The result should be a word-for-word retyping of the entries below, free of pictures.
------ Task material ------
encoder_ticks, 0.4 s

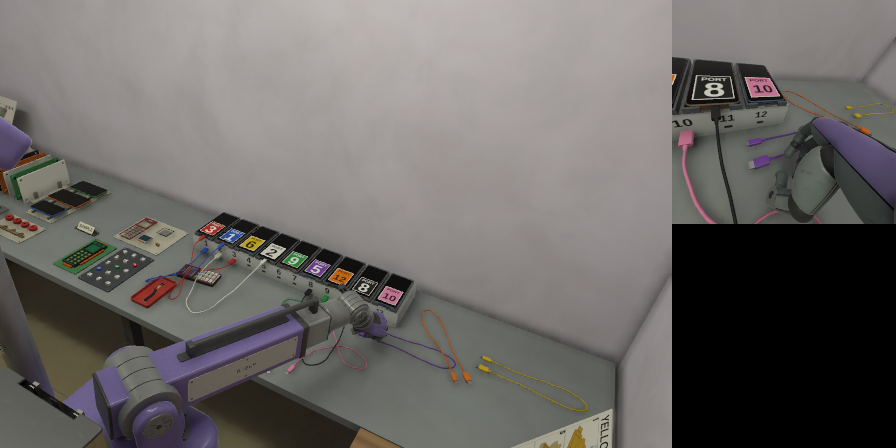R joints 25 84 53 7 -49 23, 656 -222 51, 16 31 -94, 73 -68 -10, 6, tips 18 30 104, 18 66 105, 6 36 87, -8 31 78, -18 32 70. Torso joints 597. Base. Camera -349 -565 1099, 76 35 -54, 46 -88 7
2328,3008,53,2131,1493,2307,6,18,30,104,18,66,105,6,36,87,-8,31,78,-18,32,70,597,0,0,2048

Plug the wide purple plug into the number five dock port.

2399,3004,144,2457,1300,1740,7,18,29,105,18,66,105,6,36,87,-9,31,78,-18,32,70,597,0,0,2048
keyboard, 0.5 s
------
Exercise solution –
encoder_ticks, 0.4 s

R joints 25 84 53 7 -49 23, 656 -222 51, 16 31 -94, 73 -68 -10, 6, tips 18 30 104, 18 66 105, 6 36 87, -8 31 78, -18 32 70. Torso joints 597. Base. Camera -349 -565 1099, 76 35 -54, 46 -88 7
2328,3008,53,2131,1493,2307,6,18,30,104,18,66,105,6,36,87,-8,31,78,-18,32,70,597,0,0,2048

Plug the wide purple plug into the number five dock port.

2399,3004,144,2457,1300,1740,7,18,29,105,18,66,105,6,36,87,-9,31,78,-18,32,70,597,0,0,2048
keyboard, 0.5 s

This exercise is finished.